AngelikaLanger.com - Character Types and Character Traits (original) (raw)

Character Types and Character Traits
Character Types and Character Traits

C++ Report, April 1998
Klaus Kreft & Angelika Langer

Character types have an impact on various classes in the standard library. Strings, iostreams, and facets are abstractions in the library that manipulate characters or character sequences. All of them are implemented as class templates that take the character type as a template argument. The motivation for this design is the desire to keep abstraction like strings, streams, etc. independent of the characters they handle. Consider string operations: Concatenation of two strings, for instance, is mostly independent of the type of the characters that form the two strings in question.

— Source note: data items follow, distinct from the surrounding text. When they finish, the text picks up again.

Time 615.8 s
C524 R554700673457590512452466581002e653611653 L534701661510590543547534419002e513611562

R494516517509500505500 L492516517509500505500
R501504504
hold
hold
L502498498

Hence it is possible to implement entirely generic strings that can handle sequences of any kind of characters. That at least is the idea behind class templates like basic_string, basic_fstream, basic_streambuf, ctype, num_get, num_put , to name but a few of them.

In practice it turns out that the character type alone does not provide enough information for all tasks that strings and iostreams perform. Streams, for instance, need to know how they can recognize the end of a file; after all the end-of-file-value might differ between character types. Also, strings must know how characters are compared, because the character type alone does not imply it. This additional information about a character type is encapsulated in yet another abstraction: the character traits. For use in the standard library each character type must be accompanied by an associated traits type. Otherwise the character type cannot be used for instantiating the string and stream class templates, because they require a second template argument, which is the traits type associated to the character type.

Before we examine in detail how the character and traits type are used in strings, iostreams, and facets, we want to take a closer look at character types and character traits types in general.

Character Types

What is a character? We all know intuitively that it is something like a 'A' or a 'B'. The notion that we share, is the _abstraction_of a character. Such an abstract character has numerous properties: visual representations (glyphs), binary representations (codes), and many more. Now, what do we mean when we talk of characters in the context of the standard library? Let's get it straight: As programmers, we deal with characters inside our C++ programs. In that context a character is an object, in the sense that it is an instance of a type, either a built-in or a user-defined type like a class. The built-in character types in (C and) C++ are type char for narrow characters and type wchar_t for wide characters. Like other objects in our program, character objects do not only have a type, but also an individual object state. A character object's state is the content of the character, i.e. its binary representation. It is the bit pattern stored inside a storage unit of type char or wchar_t , for instance. The content of a character is also called a character code. A code usually belongs to a character encoding, which is a set of character codes along with rules for their interpretation. In this article we are talking of character objects. Keep in mind that whenever we mention a "character" in the following text we mean a "character object inside a C++ program".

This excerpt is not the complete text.